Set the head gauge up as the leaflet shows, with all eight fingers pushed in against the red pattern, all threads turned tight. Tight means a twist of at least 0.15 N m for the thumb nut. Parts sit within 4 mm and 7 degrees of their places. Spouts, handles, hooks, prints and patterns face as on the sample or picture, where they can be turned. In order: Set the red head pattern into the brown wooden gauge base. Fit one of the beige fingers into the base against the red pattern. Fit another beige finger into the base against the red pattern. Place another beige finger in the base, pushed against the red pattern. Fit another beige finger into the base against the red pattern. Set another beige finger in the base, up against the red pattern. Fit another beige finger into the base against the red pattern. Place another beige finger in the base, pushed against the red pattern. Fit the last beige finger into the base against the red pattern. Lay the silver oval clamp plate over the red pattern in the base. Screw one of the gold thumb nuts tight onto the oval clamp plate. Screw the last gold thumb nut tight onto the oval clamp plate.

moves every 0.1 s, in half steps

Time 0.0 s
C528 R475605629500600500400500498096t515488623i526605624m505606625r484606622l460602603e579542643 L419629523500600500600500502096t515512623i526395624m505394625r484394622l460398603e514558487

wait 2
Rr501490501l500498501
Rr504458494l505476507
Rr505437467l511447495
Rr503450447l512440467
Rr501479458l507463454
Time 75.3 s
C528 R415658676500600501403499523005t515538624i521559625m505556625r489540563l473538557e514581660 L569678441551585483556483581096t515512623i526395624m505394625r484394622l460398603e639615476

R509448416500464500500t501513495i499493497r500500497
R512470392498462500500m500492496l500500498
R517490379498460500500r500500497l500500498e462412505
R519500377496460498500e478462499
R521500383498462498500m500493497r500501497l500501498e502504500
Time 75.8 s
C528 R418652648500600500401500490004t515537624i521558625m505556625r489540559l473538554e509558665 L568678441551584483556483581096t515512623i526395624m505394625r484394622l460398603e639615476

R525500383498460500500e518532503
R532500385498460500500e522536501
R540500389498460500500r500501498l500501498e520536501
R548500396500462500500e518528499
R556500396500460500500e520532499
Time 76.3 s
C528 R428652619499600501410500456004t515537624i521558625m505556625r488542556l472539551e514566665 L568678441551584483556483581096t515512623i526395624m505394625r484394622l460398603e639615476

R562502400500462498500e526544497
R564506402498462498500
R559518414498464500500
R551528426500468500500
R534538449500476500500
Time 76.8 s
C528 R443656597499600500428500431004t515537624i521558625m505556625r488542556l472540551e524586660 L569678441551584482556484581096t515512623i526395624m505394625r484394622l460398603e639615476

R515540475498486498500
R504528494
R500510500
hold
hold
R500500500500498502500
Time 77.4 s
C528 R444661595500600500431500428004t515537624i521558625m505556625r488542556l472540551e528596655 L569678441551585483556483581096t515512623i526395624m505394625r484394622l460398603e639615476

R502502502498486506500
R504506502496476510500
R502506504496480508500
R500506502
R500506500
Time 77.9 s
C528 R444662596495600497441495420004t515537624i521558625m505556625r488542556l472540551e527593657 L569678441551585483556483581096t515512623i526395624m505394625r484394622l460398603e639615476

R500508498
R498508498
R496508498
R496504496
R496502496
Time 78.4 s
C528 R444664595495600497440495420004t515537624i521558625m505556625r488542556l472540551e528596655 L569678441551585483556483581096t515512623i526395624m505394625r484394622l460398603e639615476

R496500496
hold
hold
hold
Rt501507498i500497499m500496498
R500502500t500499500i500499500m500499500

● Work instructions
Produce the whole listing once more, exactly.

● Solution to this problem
Set the head gauge up as the leaflet shows, with all eight fingers pushed in against the red pattern, all threads turned tight. Tight means a twist of at least 0.15 N m for the thumb nut. Parts sit within 4 mm and 7 degrees of their places. Spouts, handles, hooks, prints and patterns face as on the sample or picture, where they can be turned. In order: Set the red head pattern into the brown wooden gauge base. Fit one of the beige fingers into the base against the red pattern. Fit another beige finger into the base against the red pattern. Place another beige finger in the base, pushed against the red pattern. Fit another beige finger into the base against the red pattern. Set another beige finger in the base, up against the red pattern. Fit another beige finger into the base against the red pattern. Place another beige finger in the base, pushed against the red pattern. Fit the last beige finger into the base against the red pattern. Lay the silver oval clamp plate over the red pattern in the base. Screw one of the gold thumb nuts tight onto the oval clamp plate. Screw the last gold thumb nut tight onto the oval clamp plate.

moves every 0.1 s, in half steps

Time 0.0 s
C528 R475605629500600500400500498096t515488623i526605624m505606625r484606622l460602603e579542643 L419629523500600500600500502096t515512623i526395624m505394625r484394622l460398603e514558487

wait 2
Rr501490501l500498501
Rr504458494l505476507
Rr505437467l511447495
Rr503450447l512440467
Rr501479458l507463454
Time 75.3 s
C528 R415658676500600501403499523005t515538624i521559625m505556625r489540563l473538557e514581660 L569678441551585483556483581096t515512623i526395624m505394625r484394622l460398603e639615476

R509448416500464500500t501513495i499493497r500500497
R512470392498462500500m500492496l500500498
R517490379498460500500r500500497l500500498e462412505
R519500377496460498500e478462499
R521500383498462498500m500493497r500501497l500501498e502504500
Time 75.8 s
C528 R418652648500600500401500490004t515537624i521558625m505556625r489540559l473538554e509558665 L568678441551584483556483581096t515512623i526395624m505394625r484394622l460398603e639615476

R525500383498460500500e518532503
R532500385498460500500e522536501
R540500389498460500500r500501498l500501498e520536501
R548500396500462500500e518528499
R556500396500460500500e520532499
Time 76.3 s
C528 R428652619499600501410500456004t515537624i521558625m505556625r488542556l472539551e514566665 L568678441551584483556483581096t515512623i526395624m505394625r484394622l460398603e639615476

R562502400500462498500e526544497
R564506402498462498500
R559518414498464500500
R551528426500468500500
R534538449500476500500
Time 76.8 s
C528 R443656597499600500428500431004t515537624i521558625m505556625r488542556l472540551e524586660 L569678441551584482556484581096t515512623i526395624m505394625r484394622l460398603e639615476

R515540475498486498500
R504528494
R500510500
hold
hold
R500500500500498502500
Time 77.4 s
C528 R444661595500600500431500428004t515537624i521558625m505556625r488542556l472540551e528596655 L569678441551585483556483581096t515512623i526395624m505394625r484394622l460398603e639615476

R502502502498486506500
R504506502496476510500
R502506504496480508500
R500506502
R500506500
Time 77.9 s
C528 R444662596495600497441495420004t515537624i521558625m505556625r488542556l472540551e527593657 L569678441551585483556483581096t515512623i526395624m505394625r484394622l460398603e639615476

R500508498
R498508498
R496508498
R496504496
R496502496
Time 78.4 s
C528 R444664595495600497440495420004t515537624i521558625m505556625r488542556l472540551e528596655 L569678441551585483556483581096t515512623i526395624m505394625r484394622l460398603e639615476

R496500496
hold
hold
hold
Rt501507498i500497499m500496498
R500502500t500499500i500499500m500499500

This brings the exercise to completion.